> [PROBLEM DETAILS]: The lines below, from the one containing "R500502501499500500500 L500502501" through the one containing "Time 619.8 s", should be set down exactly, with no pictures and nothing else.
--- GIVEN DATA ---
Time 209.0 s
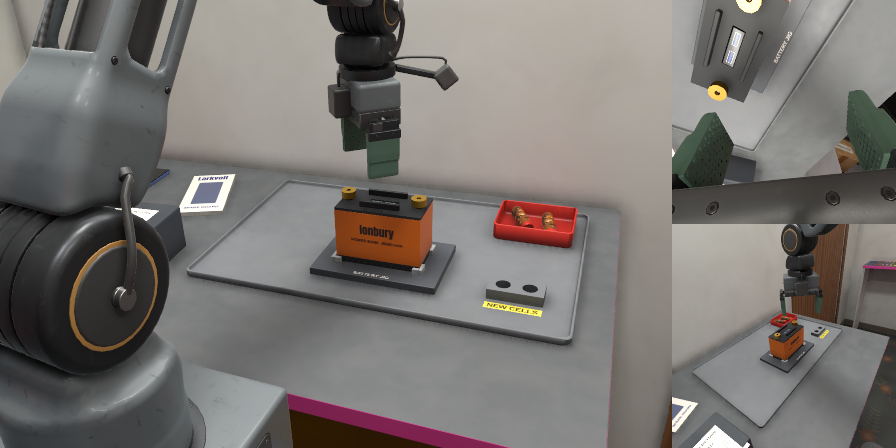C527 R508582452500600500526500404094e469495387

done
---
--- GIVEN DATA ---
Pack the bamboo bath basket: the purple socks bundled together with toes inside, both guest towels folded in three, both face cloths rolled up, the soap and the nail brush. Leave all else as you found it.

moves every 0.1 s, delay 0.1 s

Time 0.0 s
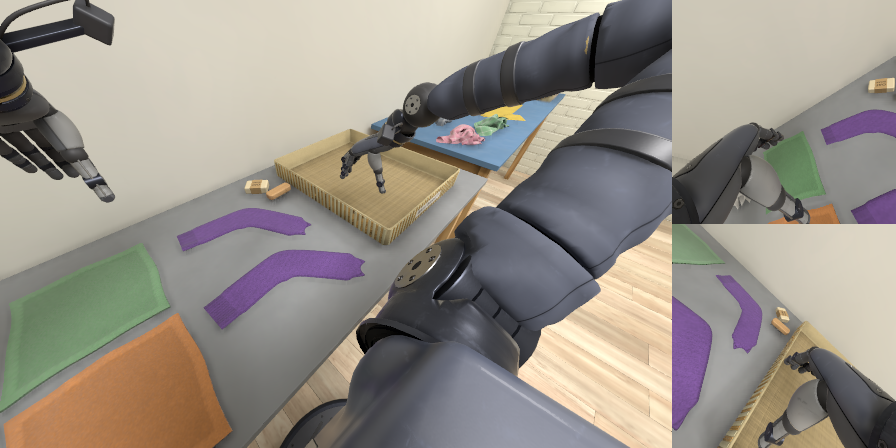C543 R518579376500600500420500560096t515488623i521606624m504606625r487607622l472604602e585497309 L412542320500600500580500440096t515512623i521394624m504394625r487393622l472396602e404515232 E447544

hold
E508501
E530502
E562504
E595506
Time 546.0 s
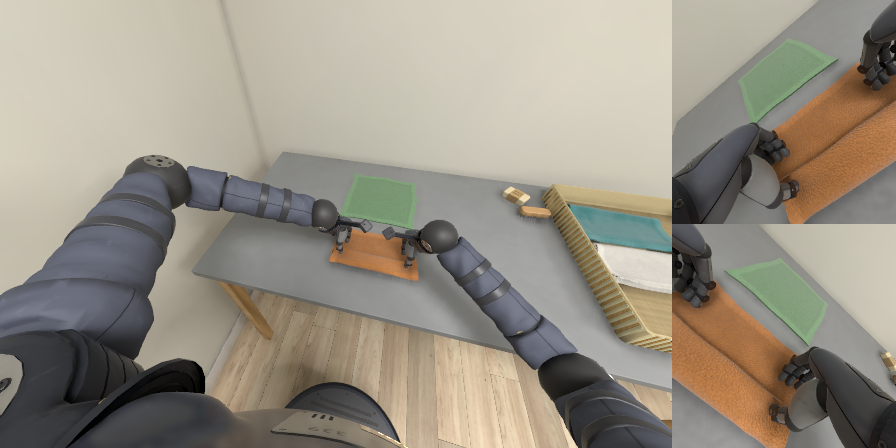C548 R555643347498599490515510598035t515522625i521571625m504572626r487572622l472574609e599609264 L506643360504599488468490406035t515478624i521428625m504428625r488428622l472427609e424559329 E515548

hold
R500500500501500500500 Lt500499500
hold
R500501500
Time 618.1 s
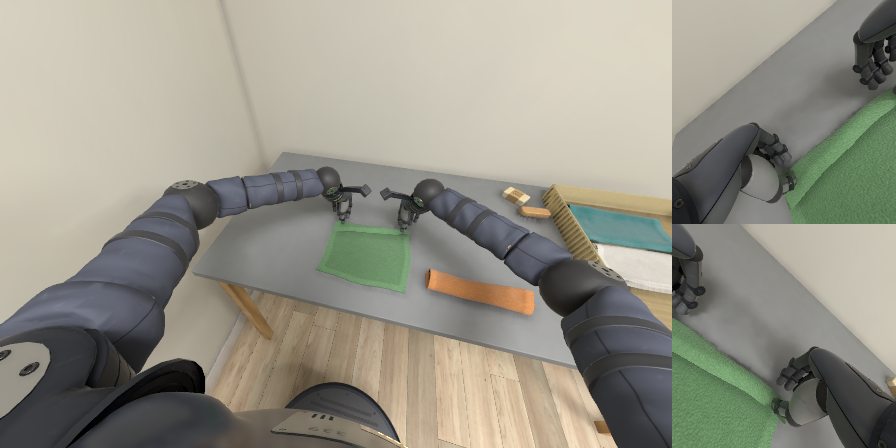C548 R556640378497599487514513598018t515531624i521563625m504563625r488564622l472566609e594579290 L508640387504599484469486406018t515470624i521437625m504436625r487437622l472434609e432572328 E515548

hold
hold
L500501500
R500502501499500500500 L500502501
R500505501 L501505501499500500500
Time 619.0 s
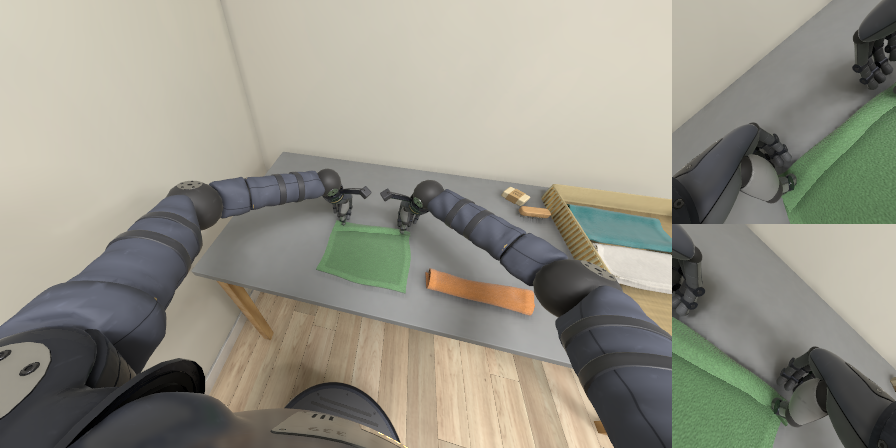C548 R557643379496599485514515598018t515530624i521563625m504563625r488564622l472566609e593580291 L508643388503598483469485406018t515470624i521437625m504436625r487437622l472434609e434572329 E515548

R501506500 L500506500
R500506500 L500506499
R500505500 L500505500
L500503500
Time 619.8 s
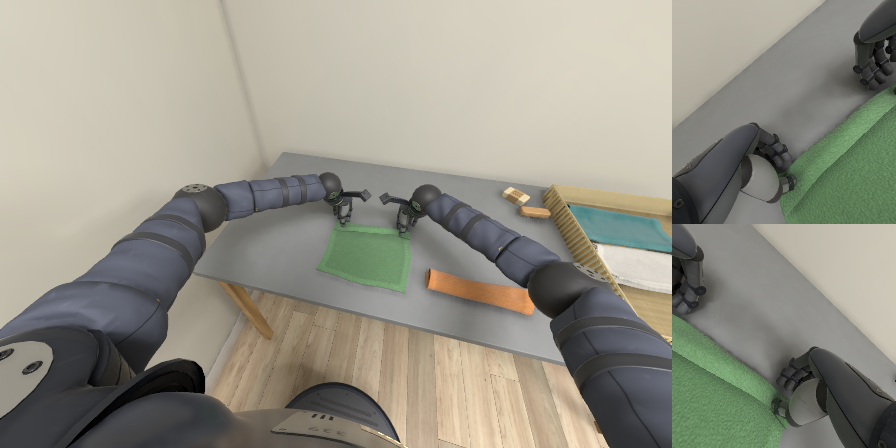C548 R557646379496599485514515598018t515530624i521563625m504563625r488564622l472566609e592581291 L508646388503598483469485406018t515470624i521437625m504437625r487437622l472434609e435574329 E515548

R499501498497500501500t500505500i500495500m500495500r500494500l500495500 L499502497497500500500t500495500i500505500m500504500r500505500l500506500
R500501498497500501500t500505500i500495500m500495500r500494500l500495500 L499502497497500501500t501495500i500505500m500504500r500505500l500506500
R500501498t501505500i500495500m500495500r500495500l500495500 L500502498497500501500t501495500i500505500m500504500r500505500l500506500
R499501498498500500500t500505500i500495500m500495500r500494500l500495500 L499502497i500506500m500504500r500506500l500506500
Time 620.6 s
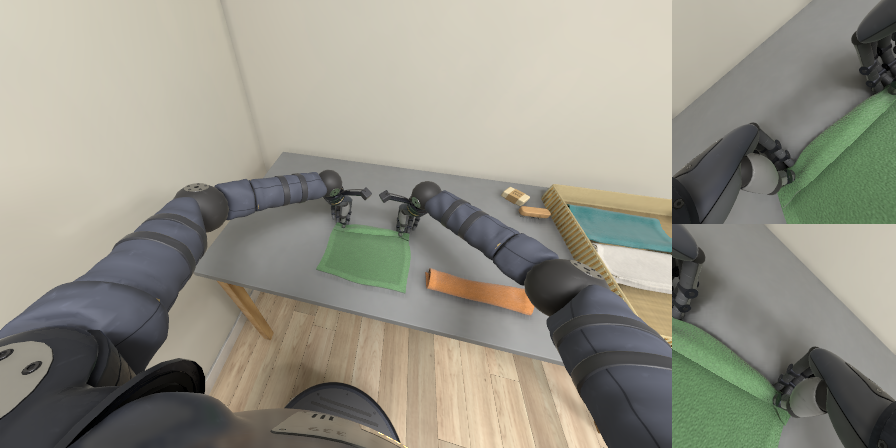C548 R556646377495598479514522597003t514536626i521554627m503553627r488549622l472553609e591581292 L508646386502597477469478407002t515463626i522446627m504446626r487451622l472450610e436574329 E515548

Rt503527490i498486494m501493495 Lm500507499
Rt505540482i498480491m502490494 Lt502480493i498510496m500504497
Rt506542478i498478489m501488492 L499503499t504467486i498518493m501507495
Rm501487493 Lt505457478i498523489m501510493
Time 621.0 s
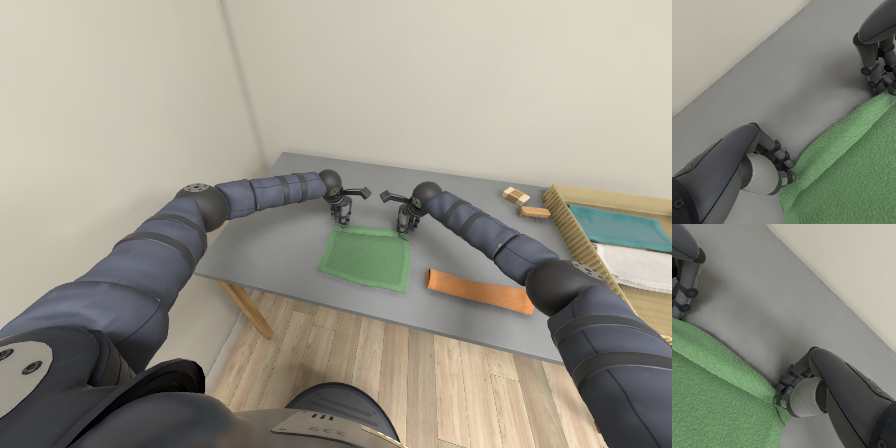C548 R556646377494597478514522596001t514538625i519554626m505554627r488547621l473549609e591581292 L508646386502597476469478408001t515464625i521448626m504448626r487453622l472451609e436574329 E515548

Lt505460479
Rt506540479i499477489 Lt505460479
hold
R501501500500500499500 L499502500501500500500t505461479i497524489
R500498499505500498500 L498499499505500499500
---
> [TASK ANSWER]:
R500502501499500500500 L500502501
R500505501 L501505501499500500500
Time 619.0 s
C548 R557643379496599485514515598018t515530624i521563625m504563625r488564622l472566609e593580291 L508643388503598483469485406018t515470624i521437625m504436625r487437622l472434609e434572329 E515548

R501506500 L500506500
R500506500 L500506499
R500505500 L500505500
L500503500
Time 619.8 s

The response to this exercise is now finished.